A boy of twelve shows his younger sister the rather unmythical unicorn he’s found. We get the story of his hopeless life in the slums without a runaway mother and with an alcoholic father. Then an old flasher bum shows up and things get even cheerier.

This is not my kind of story and shares many aspects with “The Bone Maiden.” However, it is a far superior story in its control, its feeling, its evocation of misery, and its much more effective, if no happier, end. If you like this sort of thing, you will probably like this example.

“Nne: Mother” by Shawn Frazier

This is a story in which the thematic “background” is actually foreground. It has virtually no literal “foreground” except in a faint spot in the background, much like Larner’s “Three Trophies.” It is a gender/power story which carries racial tones as well (the magic land is a West African place while the narrator is in New York and she’s using a liana root which is “too complicated for the white man to understand so they ignore it.” (That should probably be “too complicated for white men” with the “they.”) And, indeed, I don’t especially understand this story. In the foreground a black woman (girl?) has lost her mother. When her father goes looking for the mother in magic land, he goes missing too. Then the girl dreams in NY and is a bit crazy and apparently trapped away from magic land because her implanted superego is messing her up. Or perhaps not.

If you don’t care about an absence of characterization and lack of plot, and live only for Message and can confidently extract it, you may be pleased with this story. Otherwise, it will probably not satisfy.

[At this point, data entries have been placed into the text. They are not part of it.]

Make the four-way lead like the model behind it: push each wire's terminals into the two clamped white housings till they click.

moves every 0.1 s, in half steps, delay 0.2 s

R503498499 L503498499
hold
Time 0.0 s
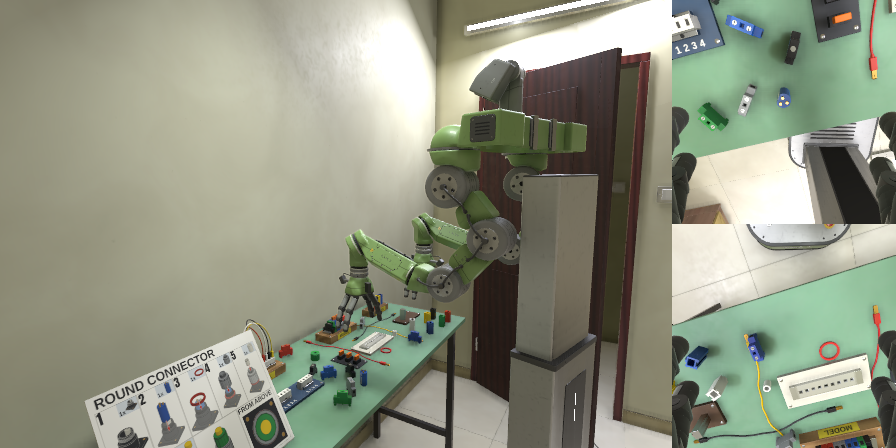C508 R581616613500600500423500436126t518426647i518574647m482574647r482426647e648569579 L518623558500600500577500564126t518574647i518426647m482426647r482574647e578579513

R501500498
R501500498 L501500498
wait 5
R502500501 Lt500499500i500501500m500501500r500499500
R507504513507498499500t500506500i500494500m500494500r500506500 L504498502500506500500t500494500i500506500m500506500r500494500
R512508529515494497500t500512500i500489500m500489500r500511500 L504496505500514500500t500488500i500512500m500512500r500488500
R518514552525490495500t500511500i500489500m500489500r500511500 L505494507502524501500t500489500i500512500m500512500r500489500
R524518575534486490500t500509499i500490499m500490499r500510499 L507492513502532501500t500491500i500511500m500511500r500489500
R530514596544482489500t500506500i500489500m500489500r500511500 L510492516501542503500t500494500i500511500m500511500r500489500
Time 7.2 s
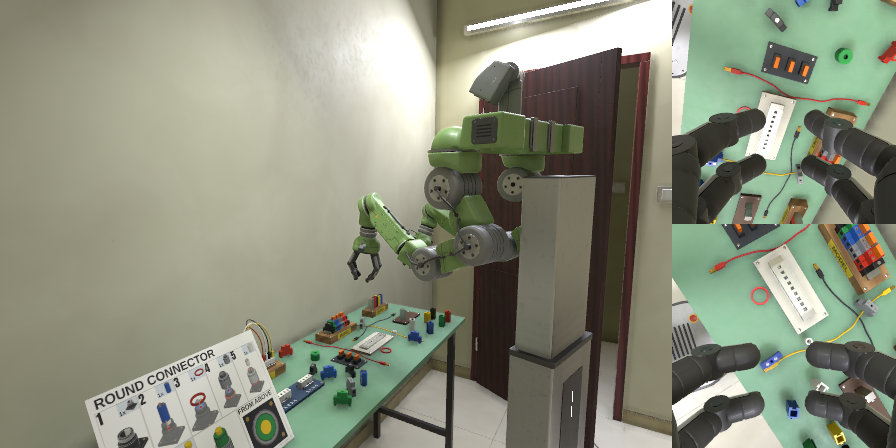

While certainly not what you want if you’re looking for fun adventure fiction, this issue is actually not so dark with the McDermott, Hogan, and Anthony stories (and if you’re looking for “not so dark” stories, they might suit—with the McDermott probably being the best of those) and it is signally unsuccessful when trying too hard to be dark with the Chapman. It is unduly symbolic with the Larner and Frazier (unless you like that sort of thing). The Slatter is dark, yet is told in such a cynical, breezy way that it doesn’t truly confront its own darkness. (Pat Cadigan, for example, would have been able to deploy her cynical, breezy style in a way that would have engaged rather than distanced.) The McMahon tale most successfully enters a truly dark region and balances the literal and symbolic elements. Arguably, its failure is the lack of much that is truly fantastic beyond the central entity, which could as easily be a genetic sport. But it’s definitely the strongest tale here.